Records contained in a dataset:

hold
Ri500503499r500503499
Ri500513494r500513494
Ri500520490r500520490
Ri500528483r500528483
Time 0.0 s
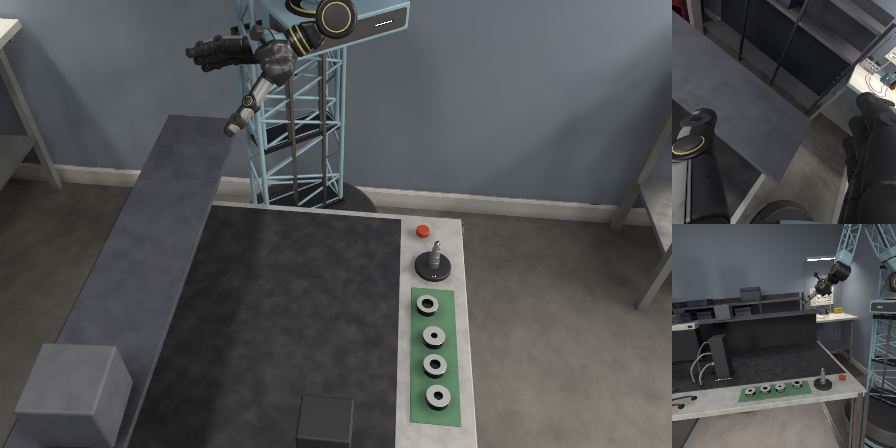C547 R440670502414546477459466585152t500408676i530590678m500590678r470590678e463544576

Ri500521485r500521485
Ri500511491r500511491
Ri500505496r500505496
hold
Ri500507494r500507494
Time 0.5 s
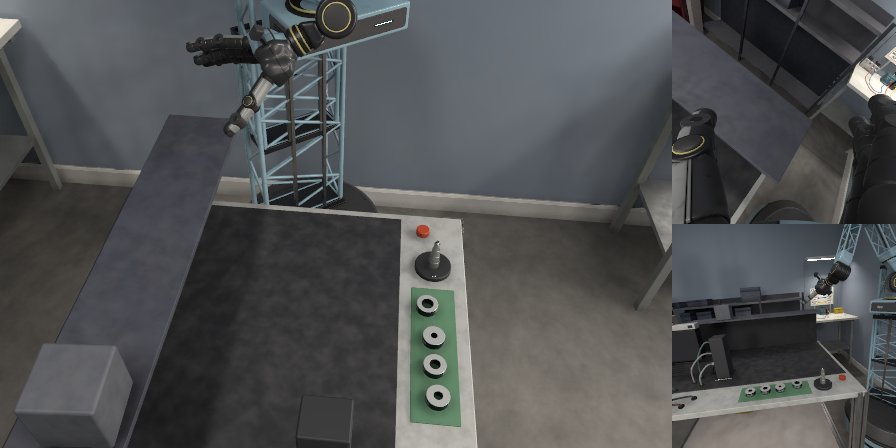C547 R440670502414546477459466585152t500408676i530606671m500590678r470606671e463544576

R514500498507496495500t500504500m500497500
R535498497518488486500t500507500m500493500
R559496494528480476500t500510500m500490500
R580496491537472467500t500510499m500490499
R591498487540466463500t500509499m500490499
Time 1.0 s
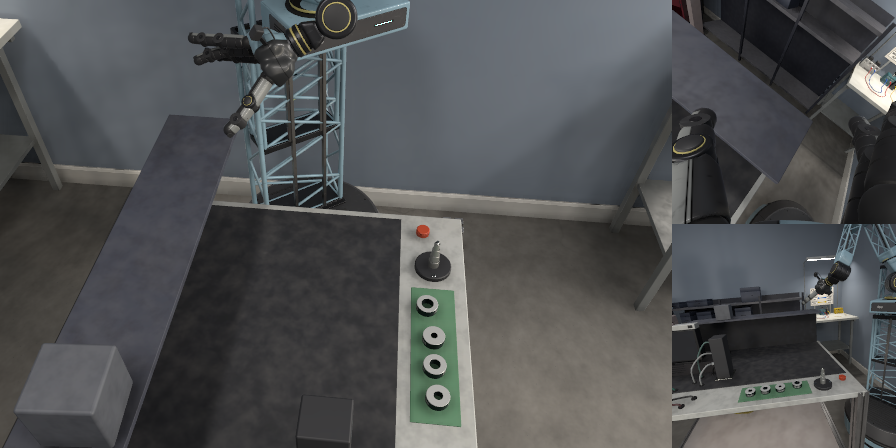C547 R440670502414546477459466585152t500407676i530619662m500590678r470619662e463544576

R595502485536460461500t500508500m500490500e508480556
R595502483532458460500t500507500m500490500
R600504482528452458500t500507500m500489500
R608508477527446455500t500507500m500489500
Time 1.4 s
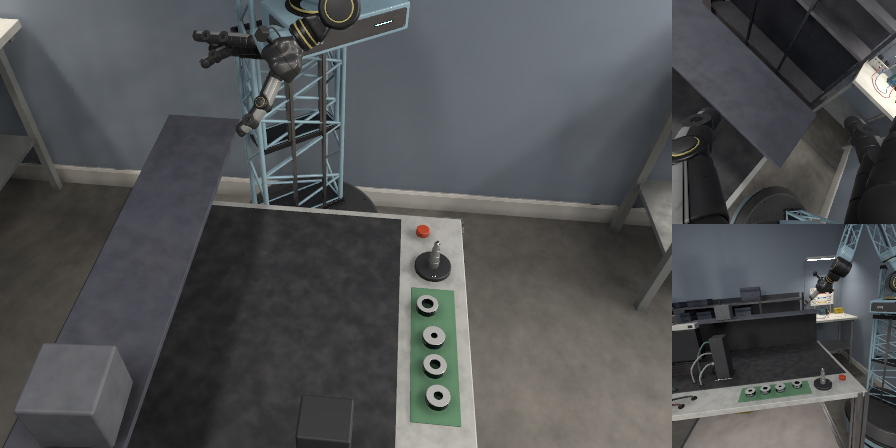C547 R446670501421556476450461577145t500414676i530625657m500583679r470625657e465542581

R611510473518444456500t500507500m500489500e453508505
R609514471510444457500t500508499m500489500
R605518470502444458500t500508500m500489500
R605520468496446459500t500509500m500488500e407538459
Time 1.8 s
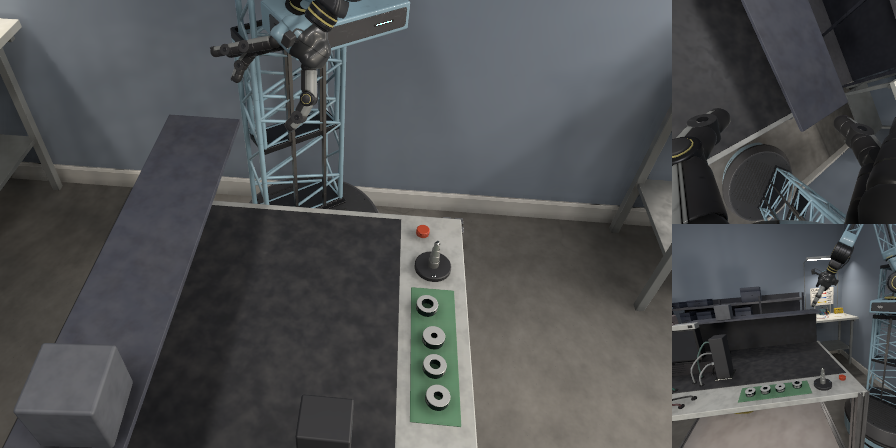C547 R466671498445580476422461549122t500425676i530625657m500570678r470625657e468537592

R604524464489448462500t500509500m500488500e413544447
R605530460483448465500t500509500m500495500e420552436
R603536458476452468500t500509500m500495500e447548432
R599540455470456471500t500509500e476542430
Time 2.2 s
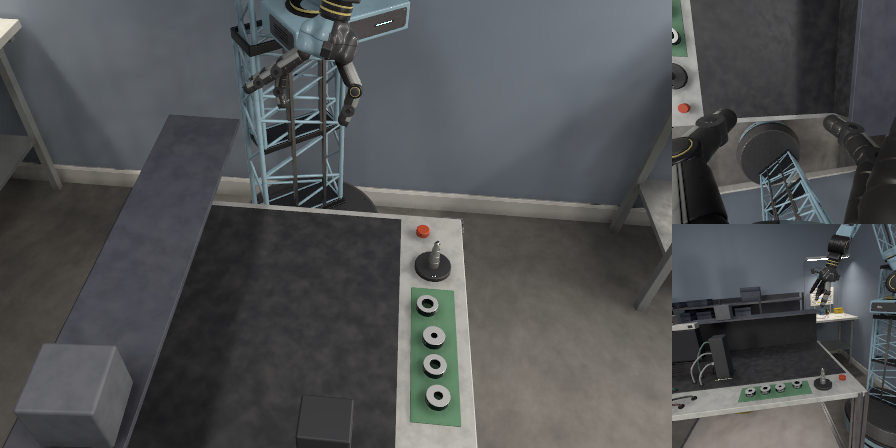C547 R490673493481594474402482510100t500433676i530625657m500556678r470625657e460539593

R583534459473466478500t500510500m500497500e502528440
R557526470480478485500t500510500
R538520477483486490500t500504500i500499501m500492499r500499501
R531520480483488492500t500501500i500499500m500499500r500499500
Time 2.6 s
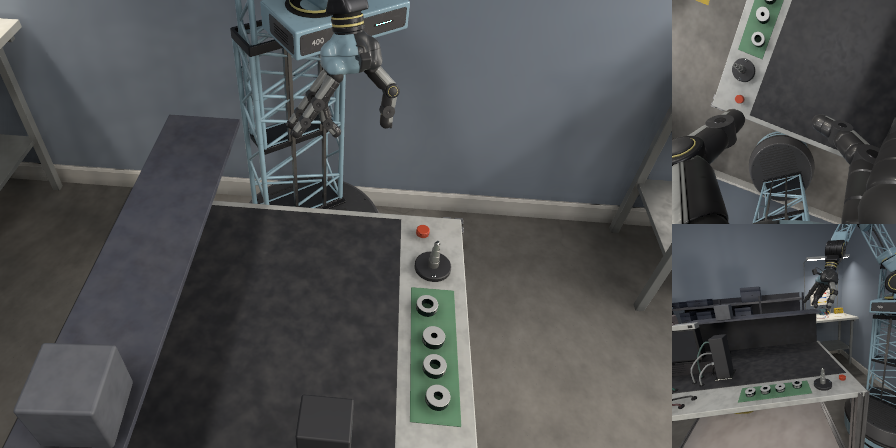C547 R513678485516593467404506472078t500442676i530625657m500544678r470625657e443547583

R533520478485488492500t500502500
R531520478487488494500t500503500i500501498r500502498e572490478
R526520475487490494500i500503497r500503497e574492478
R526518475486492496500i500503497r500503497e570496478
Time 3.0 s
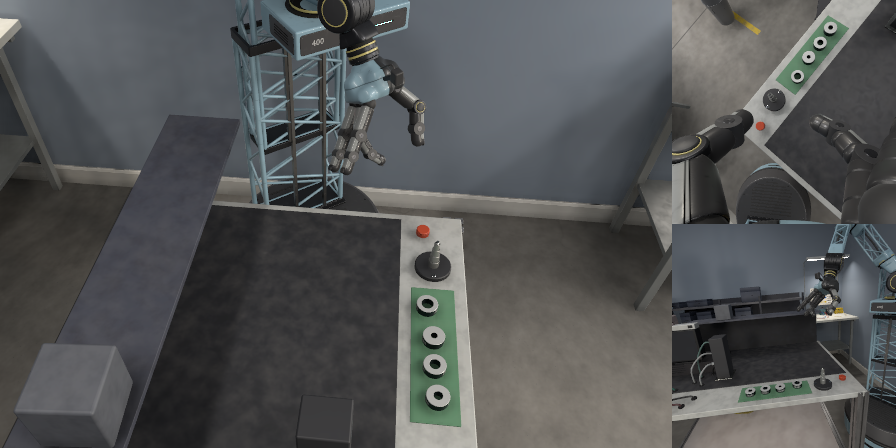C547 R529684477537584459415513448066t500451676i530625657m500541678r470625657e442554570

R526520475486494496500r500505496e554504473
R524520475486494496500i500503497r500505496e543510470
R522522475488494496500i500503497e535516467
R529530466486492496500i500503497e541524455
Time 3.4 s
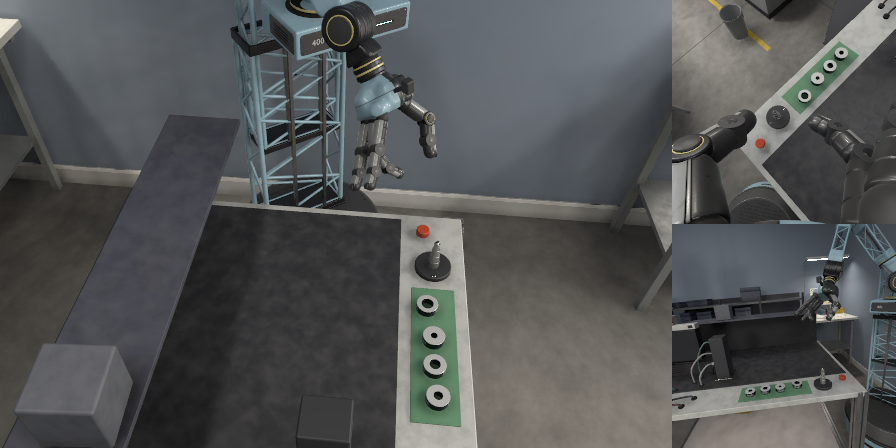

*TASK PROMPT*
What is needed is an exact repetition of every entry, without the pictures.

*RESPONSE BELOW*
hold
Ri500503499r500503499
Ri500513494r500513494
Ri500520490r500520490
Ri500528483r500528483
Time 0.0 s
C547 R440670502414546477459466585152t500408676i530590678m500590678r470590678e463544576

Ri500521485r500521485
Ri500511491r500511491
Ri500505496r500505496
hold
Ri500507494r500507494
Time 0.5 s
C547 R440670502414546477459466585152t500408676i530606671m500590678r470606671e463544576

R514500498507496495500t500504500m500497500
R535498497518488486500t500507500m500493500
R559496494528480476500t500510500m500490500
R580496491537472467500t500510499m500490499
R591498487540466463500t500509499m500490499
Time 1.0 s
C547 R440670502414546477459466585152t500407676i530619662m500590678r470619662e463544576

R595502485536460461500t500508500m500490500e508480556
R595502483532458460500t500507500m500490500
R600504482528452458500t500507500m500489500
R608508477527446455500t500507500m500489500
Time 1.4 s
C547 R446670501421556476450461577145t500414676i530625657m500583679r470625657e465542581

R611510473518444456500t500507500m500489500e453508505
R609514471510444457500t500508499m500489500
R605518470502444458500t500508500m500489500
R605520468496446459500t500509500m500488500e407538459
Time 1.8 s
C547 R466671498445580476422461549122t500425676i530625657m500570678r470625657e468537592

R604524464489448462500t500509500m500488500e413544447
R605530460483448465500t500509500m500495500e420552436
R603536458476452468500t500509500m500495500e447548432
R599540455470456471500t500509500e476542430
Time 2.2 s
C547 R490673493481594474402482510100t500433676i530625657m500556678r470625657e460539593

R583534459473466478500t500510500m500497500e502528440
R557526470480478485500t500510500
R538520477483486490500t500504500i500499501m500492499r500499501
R531520480483488492500t500501500i500499500m500499500r500499500
Time 2.6 s
C547 R513678485516593467404506472078t500442676i530625657m500544678r470625657e443547583

R533520478485488492500t500502500
R531520478487488494500t500503500i500501498r500502498e572490478
R526520475487490494500i500503497r500503497e574492478
R526518475486492496500i500503497r500503497e570496478
Time 3.0 s
C547 R529684477537584459415513448066t500451676i530625657m500541678r470625657e442554570

R526520475486494496500r500505496e554504473
R524520475486494496500i500503497r500505496e543510470
R522522475488494496500i500503497e535516467
R529530466486492496500i500503497e541524455
Time 3.4 s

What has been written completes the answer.